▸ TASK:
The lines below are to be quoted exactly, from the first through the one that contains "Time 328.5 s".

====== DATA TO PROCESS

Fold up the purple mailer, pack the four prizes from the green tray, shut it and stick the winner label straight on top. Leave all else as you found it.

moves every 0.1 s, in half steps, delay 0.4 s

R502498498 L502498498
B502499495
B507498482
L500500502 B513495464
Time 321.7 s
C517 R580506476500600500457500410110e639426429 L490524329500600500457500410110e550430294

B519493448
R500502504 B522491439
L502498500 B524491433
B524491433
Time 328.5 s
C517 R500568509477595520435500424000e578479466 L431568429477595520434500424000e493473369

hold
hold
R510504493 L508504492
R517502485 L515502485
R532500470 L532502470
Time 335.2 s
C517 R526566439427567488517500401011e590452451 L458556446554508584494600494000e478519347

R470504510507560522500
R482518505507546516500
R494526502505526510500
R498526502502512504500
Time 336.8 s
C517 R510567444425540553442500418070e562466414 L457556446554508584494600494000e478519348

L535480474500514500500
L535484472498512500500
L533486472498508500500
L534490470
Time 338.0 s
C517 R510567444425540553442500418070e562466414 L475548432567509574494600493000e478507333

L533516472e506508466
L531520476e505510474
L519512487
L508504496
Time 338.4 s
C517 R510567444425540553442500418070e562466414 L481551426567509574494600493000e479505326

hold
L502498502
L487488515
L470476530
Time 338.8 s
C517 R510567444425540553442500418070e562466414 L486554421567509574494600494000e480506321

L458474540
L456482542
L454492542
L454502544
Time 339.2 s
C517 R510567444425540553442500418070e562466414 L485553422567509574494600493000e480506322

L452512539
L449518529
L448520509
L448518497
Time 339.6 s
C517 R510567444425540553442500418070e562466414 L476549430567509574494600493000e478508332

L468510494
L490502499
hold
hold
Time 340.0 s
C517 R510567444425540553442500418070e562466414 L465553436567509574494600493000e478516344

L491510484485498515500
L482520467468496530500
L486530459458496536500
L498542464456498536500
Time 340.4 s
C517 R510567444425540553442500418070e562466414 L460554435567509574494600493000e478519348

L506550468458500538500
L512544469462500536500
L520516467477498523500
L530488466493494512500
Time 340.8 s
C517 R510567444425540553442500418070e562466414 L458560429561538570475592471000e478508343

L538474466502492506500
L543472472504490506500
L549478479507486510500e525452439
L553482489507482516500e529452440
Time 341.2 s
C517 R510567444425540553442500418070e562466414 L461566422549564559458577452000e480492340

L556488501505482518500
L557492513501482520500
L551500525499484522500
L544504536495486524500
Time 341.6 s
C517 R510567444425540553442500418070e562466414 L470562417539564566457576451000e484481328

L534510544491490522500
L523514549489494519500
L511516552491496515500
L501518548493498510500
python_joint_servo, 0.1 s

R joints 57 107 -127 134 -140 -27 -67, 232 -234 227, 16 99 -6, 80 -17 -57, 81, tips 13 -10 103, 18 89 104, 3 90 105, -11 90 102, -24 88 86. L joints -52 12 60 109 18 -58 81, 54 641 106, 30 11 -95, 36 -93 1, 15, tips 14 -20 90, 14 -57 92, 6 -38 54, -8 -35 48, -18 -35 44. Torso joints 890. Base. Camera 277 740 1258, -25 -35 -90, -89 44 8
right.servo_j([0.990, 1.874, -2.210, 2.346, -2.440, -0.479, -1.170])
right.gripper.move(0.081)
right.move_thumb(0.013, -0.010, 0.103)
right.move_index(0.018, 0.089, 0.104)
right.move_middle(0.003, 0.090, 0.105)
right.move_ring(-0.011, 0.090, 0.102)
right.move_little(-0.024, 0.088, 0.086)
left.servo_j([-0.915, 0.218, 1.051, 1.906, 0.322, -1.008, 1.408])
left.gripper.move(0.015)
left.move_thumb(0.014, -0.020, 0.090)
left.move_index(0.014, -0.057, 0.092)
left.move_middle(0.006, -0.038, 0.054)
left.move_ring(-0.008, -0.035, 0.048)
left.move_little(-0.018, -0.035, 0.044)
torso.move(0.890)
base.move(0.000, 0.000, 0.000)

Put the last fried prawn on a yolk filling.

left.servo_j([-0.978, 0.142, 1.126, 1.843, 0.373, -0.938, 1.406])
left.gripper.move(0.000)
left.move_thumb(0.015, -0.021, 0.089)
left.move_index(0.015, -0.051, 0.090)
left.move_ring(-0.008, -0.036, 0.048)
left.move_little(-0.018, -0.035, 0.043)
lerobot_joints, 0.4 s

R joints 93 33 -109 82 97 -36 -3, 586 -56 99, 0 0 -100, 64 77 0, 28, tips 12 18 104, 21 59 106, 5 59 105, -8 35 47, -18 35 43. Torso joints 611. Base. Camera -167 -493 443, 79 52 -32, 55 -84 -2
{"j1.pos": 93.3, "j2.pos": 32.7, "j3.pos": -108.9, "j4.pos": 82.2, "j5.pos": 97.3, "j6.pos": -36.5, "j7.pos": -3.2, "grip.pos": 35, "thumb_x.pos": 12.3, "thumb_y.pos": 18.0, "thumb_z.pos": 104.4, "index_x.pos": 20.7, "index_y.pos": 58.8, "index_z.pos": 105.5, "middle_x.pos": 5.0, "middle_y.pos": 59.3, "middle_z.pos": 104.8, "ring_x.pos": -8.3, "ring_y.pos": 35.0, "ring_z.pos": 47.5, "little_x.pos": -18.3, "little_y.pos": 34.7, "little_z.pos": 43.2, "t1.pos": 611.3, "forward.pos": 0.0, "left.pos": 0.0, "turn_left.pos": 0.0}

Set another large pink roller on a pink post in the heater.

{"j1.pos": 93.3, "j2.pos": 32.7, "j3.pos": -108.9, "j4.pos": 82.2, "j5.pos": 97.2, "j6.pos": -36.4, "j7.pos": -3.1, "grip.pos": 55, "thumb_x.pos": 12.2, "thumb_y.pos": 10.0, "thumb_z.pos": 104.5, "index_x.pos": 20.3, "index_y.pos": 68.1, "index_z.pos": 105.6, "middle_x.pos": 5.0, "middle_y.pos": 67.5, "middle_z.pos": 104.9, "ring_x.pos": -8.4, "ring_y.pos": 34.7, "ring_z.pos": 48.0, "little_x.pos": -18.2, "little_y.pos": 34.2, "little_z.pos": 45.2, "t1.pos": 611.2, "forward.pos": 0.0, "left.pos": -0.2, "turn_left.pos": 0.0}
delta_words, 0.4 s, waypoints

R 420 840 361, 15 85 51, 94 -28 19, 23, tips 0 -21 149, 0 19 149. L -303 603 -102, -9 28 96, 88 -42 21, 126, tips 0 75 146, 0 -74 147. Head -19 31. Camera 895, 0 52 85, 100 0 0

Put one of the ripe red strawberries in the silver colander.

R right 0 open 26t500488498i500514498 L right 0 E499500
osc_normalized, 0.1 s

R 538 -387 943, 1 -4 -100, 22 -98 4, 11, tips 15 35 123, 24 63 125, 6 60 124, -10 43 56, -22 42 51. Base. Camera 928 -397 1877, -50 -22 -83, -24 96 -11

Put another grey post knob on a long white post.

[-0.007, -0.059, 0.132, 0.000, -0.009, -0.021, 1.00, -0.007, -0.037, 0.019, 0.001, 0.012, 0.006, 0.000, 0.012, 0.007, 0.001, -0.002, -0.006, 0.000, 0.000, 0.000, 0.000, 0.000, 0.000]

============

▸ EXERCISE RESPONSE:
Fold up the purple mailer, pack the four prizes from the green tray, shut it and stick the winner label straight on top. Leave all else as you found it.

moves every 0.1 s, in half steps, delay 0.4 s

R502498498 L502498498
B502499495
B507498482
L500500502 B513495464
Time 321.7 s
C517 R580506476500600500457500410110e639426429 L490524329500600500457500410110e550430294

B519493448
R500502504 B522491439
L502498500 B524491433
B524491433
Time 328.5 s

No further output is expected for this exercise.